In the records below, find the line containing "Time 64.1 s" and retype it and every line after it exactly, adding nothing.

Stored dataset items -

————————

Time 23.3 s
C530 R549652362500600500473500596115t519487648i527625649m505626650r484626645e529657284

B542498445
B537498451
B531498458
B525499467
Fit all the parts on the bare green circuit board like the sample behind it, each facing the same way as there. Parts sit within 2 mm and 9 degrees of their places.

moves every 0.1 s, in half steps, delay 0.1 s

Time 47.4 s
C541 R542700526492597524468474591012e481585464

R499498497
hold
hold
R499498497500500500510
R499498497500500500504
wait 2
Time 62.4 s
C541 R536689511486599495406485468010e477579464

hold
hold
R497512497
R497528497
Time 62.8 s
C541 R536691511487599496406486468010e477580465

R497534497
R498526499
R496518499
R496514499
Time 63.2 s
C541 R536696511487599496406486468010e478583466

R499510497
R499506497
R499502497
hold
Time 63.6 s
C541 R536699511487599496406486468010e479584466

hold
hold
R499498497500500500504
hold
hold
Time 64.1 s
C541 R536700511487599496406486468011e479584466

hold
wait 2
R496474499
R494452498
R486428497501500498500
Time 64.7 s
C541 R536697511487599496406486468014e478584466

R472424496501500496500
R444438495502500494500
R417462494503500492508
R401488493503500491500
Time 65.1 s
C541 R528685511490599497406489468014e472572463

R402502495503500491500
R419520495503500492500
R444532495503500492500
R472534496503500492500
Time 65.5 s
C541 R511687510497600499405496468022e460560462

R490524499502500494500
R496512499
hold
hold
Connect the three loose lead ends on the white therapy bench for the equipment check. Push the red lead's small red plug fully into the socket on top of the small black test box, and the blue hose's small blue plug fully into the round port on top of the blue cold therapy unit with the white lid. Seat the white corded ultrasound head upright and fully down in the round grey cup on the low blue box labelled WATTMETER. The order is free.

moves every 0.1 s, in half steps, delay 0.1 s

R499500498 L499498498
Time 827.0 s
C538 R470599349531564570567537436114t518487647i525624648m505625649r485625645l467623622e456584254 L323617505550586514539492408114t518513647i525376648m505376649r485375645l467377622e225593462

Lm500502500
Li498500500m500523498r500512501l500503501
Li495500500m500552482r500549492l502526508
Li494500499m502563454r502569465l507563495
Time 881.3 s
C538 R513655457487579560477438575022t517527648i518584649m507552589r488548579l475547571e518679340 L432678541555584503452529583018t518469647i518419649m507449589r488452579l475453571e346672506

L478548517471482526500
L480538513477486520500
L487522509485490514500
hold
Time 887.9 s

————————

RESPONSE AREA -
Time 64.1 s
C541 R536700511487599496406486468011e479584466

hold
wait 2
R496474499
R494452498
R486428497501500498500
Time 64.7 s
C541 R536697511487599496406486468014e478584466

R472424496501500496500
R444438495502500494500
R417462494503500492508
R401488493503500491500
Time 65.1 s
C541 R528685511490599497406489468014e472572463

R402502495503500491500
R419520495503500492500
R444532495503500492500
R472534496503500492500
Time 65.5 s
C541 R511687510497600499405496468022e460560462

R490524499502500494500
R496512499
hold
hold
Connect the three loose lead ends on the white therapy bench for the equipment check. Push the red lead's small red plug fully into the socket on top of the small black test box, and the blue hose's small blue plug fully into the round port on top of the blue cold therapy unit with the white lid. Seat the white corded ultrasound head upright and fully down in the round grey cup on the low blue box labelled WATTMETER. The order is free.

moves every 0.1 s, in half steps, delay 0.1 s

R499500498 L499498498
Time 827.0 s
C538 R470599349531564570567537436114t518487647i525624648m505625649r485625645l467623622e456584254 L323617505550586514539492408114t518513647i525376648m505376649r485375645l467377622e225593462

Lm500502500
Li498500500m500523498r500512501l500503501
Li495500500m500552482r500549492l502526508
Li494500499m502563454r502569465l507563495
Time 881.3 s
C538 R513655457487579560477438575022t517527648i518584649m507552589r488548579l475547571e518679340 L432678541555584503452529583018t518469647i518419649m507449589r488452579l475453571e346672506

L478548517471482526500
L480538513477486520500
L487522509485490514500
hold
Time 887.9 s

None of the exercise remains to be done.